New research has found that many pupils remain baffled by the concept of British values. It also reveals that few have heard of the government’s Prevent strategy, which is intended to stop pupils from being drawn into terrorism.
The survey of 250 ethnic-minority pupils, aged between 14 and 18, was conducted by Alison Davies, of the Open University’s faculty of health and social care. She will present her findings today at the annual British Educational Research Association conference, held at the University of Leeds.
Dr Davies found that only 13 per cent had heard of the Prevent strategy. One teenage boy said: “The government is putting money into something the youth doesn’t know about. It’s useless.”
Most teenagers told her that the Prevent strategy would be counterproductive, alienating Muslim pupils from their teachers.
Fish and chips
Dr Davies also found that most of the pupils had no idea what was meant by the term “British values”. Summing up the teenagers’ responses, she said: “Over half were silent, or stated ‘don’t know what you mean’.”
The remainder of the pupils mentioned such British essentials as tea drinking, fish and chips and celebrating the Queen’s birthday (which several schools had just done at the time of the survey).

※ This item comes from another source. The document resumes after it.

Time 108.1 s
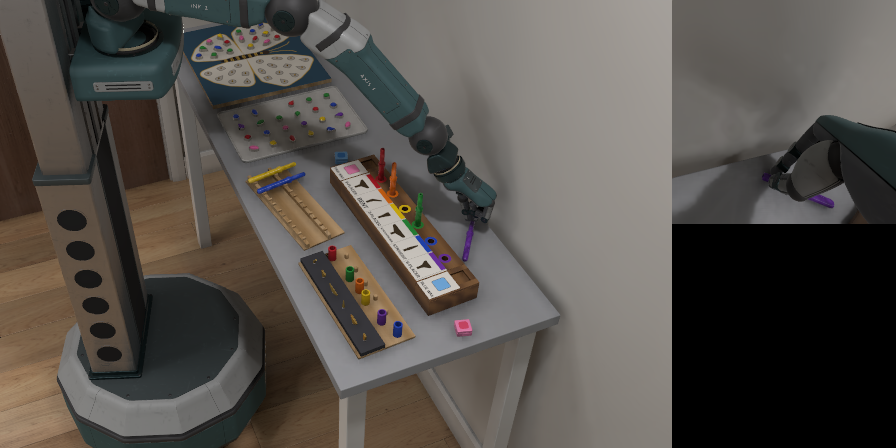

Government guidance says that all schools in England should “promote the fundamental British values of democracy, the rule of law, individual liberty, and mutual respect and tolerance of those with different faiths and beliefs”.

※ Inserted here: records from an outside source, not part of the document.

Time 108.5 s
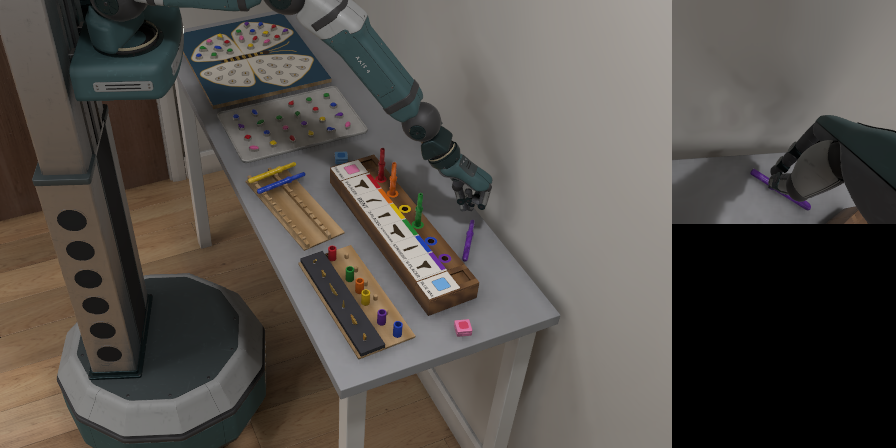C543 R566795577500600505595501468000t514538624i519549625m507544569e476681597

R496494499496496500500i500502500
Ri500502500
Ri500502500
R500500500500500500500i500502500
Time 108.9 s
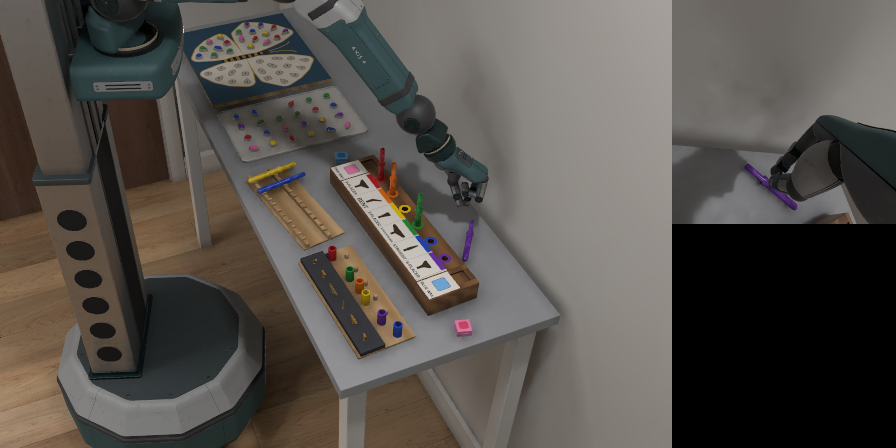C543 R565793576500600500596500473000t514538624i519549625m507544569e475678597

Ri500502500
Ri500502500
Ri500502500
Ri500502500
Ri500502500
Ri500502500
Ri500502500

However, the pupils said that they saw democracy as a system of government, rather than a value. Several Muslim pupils pointed out that the rule of law was also a principle of Islam.
'Taking our jobs'
Several pupils responded ironically to the question. Asked to name British values, they mentioned picking on someone different, and “We need to get rid of these immigrants – they’re taking our jobs”.

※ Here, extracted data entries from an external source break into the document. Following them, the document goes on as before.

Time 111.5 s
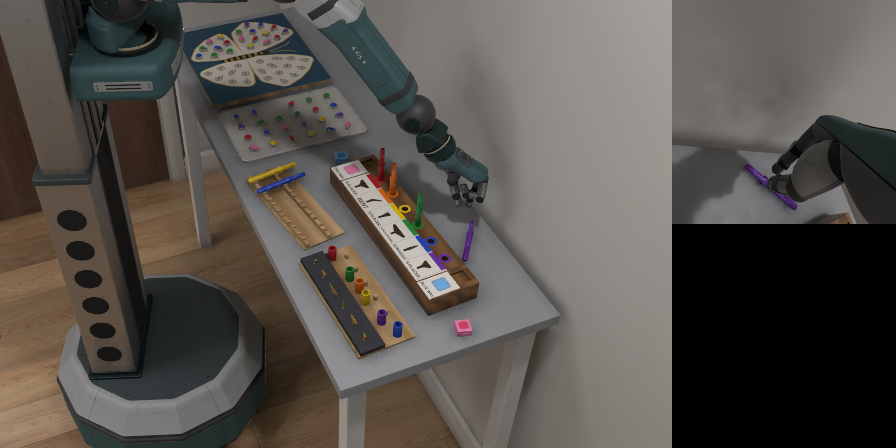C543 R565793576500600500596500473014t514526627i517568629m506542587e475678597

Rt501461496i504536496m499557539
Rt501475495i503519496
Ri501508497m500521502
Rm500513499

They also had little time for tolerance, saying that they did not want merely to be tolerated and to tolerate others, but to have relationships based on respect and understanding.
Nearly one in three of those pupils surveyed had experienced racial abuse. Among Muslim pupils – who made up a third of those questioned – this figure rose to 40 per cent. Most wanted more to be done to counter negative stereotypes in Britain, particularly of Muslim people.
“They called for better-informed teaching about Islam in schools and in the media, to counter the assumed link between Islam and terrorism,” Dr Davies said.